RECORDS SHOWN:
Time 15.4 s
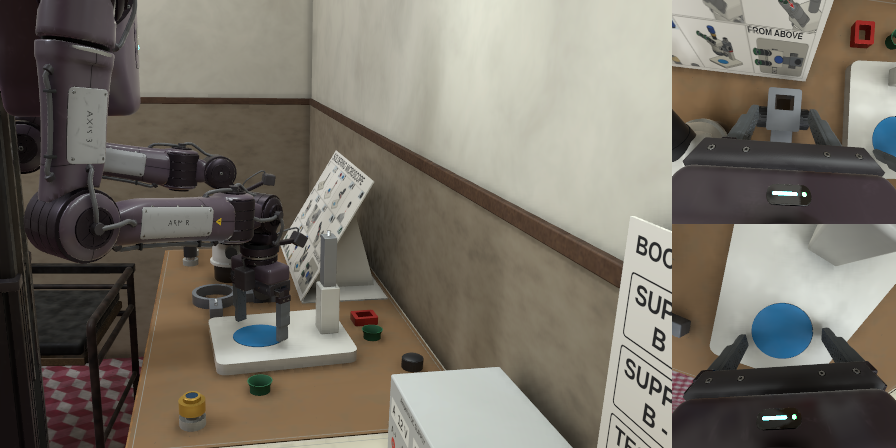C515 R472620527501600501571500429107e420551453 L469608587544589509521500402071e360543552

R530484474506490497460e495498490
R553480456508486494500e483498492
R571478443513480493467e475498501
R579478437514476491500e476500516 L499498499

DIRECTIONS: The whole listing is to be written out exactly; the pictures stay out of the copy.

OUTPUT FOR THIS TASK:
Time 15.4 s
C515 R472620527501600501571500429107e420551453 L469608587544589509521500402071e360543552

R530484474506490497460e495498490
R553480456508486494500e483498492
R571478443513480493467e475498501
R579478437514476491500e476500516 L499498499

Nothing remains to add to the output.